Exaggeration of Effect
For starters, reporting the relative difference in FVC decline exaggerates the treatment effect. At one year, the FVC in both groups worsened. Patients treated with nintedanib declined by 1.4% compared with 2.6% in the placebo group—an absolute difference of only 1.2%. This more closely approximates the patient experience, which almost certainly did not approach a 44% improvement in quality of life. In fact, patients reported no subjective improvement at all. Neither the FACIT-Dyspnea (Functional Assessment of Chronic Illness Therapy—Dyspnea) nor the HAQ-DI (Health Assessment Questionnaire without Disability Index) differed between groups.
This should not be surprising; a 1.2% absolute decline of FVC does not meet any minimal clinically important difference thresholds.3,4 A stringent threshold of >10% was met by 7.0% in the nintedanib group and 8.3% in the placebo group (1.3% absolute difference; number needed to treat [NNT] of 77 patients). The difference for an FVC decline of >5% was larger, with a reduction of 20.6% in the nintedanib group and 28.5% in the placebo group (absolute difference of 7.9%; NNT of 13 patients). Even accepting a low bar for a minimal clinically important difference, 13 patients would need to be treated with nintedanib for one to benefit.

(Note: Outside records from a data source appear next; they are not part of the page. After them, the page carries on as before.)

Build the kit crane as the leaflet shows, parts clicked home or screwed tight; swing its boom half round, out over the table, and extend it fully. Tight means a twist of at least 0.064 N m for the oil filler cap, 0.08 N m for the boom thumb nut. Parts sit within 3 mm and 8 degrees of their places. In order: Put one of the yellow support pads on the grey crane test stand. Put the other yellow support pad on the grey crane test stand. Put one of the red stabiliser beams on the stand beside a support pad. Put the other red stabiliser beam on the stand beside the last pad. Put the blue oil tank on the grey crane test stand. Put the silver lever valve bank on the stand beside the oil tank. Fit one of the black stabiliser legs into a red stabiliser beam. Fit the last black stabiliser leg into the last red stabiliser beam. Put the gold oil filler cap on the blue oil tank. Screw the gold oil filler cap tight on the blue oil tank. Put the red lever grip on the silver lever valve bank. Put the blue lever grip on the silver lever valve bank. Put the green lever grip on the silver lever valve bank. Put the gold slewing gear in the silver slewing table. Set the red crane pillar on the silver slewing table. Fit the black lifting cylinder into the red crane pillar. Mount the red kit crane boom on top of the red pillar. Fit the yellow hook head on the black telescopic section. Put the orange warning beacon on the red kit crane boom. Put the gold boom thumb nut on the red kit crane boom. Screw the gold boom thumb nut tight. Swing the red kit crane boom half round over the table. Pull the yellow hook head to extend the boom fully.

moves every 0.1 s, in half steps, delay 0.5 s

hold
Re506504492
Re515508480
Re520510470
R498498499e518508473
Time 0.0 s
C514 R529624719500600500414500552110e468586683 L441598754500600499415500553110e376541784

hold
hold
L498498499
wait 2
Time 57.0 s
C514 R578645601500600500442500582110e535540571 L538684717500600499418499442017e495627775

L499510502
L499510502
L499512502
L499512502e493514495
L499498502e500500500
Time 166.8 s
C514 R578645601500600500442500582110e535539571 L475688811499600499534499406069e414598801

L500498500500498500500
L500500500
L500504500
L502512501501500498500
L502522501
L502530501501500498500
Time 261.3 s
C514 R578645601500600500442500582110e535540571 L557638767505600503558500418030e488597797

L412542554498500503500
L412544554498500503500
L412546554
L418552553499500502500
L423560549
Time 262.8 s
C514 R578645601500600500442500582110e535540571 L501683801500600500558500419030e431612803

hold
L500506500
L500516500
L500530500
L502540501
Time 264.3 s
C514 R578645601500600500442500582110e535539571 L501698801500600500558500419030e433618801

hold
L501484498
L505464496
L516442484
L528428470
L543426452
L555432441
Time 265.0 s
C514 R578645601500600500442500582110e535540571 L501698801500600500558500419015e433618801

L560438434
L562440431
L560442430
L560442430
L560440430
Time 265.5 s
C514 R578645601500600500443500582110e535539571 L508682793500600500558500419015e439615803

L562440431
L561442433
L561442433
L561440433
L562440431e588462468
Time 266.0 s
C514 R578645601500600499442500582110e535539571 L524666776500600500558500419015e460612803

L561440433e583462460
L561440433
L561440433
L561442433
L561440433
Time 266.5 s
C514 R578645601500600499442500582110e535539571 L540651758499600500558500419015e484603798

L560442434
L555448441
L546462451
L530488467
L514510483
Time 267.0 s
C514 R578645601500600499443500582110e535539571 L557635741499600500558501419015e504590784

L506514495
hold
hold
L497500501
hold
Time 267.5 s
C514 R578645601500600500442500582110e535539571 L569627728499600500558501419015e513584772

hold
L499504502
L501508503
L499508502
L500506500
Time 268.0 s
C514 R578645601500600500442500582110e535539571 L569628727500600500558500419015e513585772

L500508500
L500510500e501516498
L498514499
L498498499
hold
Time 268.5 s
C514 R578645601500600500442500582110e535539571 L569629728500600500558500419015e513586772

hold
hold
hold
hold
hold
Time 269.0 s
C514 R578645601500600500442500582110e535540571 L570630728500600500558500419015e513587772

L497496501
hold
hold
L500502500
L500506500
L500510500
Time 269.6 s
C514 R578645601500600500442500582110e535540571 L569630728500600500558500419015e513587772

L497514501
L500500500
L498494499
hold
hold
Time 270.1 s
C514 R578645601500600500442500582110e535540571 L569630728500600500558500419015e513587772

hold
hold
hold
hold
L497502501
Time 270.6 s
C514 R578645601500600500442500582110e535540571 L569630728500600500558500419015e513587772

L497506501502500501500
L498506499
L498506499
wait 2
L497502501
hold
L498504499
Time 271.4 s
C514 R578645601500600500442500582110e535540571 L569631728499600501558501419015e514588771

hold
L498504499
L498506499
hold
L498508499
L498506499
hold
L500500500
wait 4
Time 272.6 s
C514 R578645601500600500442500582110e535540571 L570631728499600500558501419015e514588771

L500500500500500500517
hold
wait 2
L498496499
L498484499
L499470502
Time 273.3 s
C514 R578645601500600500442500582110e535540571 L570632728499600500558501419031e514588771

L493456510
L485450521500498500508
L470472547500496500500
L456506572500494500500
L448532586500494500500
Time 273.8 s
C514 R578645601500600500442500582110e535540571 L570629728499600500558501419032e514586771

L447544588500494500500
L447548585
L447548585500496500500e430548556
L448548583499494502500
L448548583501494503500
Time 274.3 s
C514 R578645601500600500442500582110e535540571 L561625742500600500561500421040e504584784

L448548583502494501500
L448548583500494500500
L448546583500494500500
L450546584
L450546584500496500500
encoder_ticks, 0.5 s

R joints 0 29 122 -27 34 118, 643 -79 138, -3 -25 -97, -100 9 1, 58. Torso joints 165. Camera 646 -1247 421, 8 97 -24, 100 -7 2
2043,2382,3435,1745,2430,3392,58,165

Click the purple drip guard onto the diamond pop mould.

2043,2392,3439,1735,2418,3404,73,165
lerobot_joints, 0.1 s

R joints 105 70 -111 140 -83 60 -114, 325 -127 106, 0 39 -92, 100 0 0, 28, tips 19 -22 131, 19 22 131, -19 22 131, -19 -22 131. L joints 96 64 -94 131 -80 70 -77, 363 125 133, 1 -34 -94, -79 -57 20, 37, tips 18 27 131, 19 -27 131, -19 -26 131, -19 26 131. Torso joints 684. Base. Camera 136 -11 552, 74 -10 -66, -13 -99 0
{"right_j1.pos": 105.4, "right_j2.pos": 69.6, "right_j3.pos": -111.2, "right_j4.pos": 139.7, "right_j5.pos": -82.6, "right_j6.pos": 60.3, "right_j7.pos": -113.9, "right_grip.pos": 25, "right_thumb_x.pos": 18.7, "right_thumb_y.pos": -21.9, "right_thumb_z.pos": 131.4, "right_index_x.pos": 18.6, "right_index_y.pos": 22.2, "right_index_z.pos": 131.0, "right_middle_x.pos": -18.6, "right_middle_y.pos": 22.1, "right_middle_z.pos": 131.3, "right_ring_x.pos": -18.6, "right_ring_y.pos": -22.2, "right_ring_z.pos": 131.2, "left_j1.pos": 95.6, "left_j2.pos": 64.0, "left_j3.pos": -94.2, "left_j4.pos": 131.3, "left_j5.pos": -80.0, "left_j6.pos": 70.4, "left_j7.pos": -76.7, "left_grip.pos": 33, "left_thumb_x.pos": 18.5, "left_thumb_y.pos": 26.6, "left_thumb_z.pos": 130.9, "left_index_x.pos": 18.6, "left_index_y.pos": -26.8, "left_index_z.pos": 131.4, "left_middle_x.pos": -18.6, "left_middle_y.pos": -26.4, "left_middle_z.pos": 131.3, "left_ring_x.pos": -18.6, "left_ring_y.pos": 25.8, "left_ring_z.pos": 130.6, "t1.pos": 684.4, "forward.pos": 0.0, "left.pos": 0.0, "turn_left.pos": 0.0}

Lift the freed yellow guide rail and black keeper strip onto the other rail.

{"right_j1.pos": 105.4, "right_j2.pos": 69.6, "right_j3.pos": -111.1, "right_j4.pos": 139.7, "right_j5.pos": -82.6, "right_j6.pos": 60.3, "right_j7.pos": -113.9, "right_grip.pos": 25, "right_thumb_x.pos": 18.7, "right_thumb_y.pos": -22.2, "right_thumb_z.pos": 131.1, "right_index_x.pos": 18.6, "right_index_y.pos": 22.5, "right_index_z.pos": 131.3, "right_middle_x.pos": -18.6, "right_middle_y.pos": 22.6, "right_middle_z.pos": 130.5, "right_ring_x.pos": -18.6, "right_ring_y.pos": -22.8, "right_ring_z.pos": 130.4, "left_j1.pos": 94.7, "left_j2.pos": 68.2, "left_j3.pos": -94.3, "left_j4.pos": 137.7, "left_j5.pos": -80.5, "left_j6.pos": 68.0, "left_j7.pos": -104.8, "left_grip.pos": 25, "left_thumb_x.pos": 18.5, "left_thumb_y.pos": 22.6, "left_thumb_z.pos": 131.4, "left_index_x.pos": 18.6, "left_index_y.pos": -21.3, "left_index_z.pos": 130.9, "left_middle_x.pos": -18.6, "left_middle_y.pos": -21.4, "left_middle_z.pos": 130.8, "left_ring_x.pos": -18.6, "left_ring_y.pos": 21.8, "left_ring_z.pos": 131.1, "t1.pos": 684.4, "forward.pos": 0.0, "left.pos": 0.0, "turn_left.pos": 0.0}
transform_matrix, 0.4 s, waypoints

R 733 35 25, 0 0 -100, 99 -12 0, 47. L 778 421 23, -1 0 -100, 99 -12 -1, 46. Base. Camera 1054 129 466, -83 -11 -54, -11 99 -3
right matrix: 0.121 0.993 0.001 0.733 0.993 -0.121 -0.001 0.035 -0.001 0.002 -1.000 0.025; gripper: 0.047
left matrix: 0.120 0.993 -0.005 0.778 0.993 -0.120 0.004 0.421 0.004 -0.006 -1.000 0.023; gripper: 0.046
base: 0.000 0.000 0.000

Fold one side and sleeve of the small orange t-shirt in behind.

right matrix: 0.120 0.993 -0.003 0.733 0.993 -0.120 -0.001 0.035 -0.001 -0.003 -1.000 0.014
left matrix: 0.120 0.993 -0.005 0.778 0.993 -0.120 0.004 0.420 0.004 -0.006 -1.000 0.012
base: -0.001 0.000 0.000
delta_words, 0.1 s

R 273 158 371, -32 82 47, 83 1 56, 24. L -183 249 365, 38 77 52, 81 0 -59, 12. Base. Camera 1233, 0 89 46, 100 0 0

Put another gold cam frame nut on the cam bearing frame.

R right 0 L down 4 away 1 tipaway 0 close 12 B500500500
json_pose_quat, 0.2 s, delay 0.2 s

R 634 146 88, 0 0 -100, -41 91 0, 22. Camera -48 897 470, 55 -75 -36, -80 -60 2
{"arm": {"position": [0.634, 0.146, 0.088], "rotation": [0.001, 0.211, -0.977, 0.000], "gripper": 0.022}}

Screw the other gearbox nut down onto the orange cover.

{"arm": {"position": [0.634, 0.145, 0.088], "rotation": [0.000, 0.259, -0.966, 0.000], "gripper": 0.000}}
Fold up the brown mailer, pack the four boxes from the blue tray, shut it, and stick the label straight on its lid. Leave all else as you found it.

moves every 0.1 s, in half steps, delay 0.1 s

This modest effect shrinks among patients already receiving mycophenolate mofetil (MMF), the standard of care for SSc-ILD, which was taken by only half of the patients in this trial. Among these patients, the benefit of nintedanib fell from 41 mL less FVC decline per year to 26 mL less FVC decline per year. This was not a statistically significant difference. Similarly, nintedanib did not confer a significant benefit among patients with limited systemic sclerosis, who made up 48% of the population studied. Had this trial been performed on patients receiving background MMF or with limited systemic sclerosis, it may not have shown significant benefit or been approved by the FDA.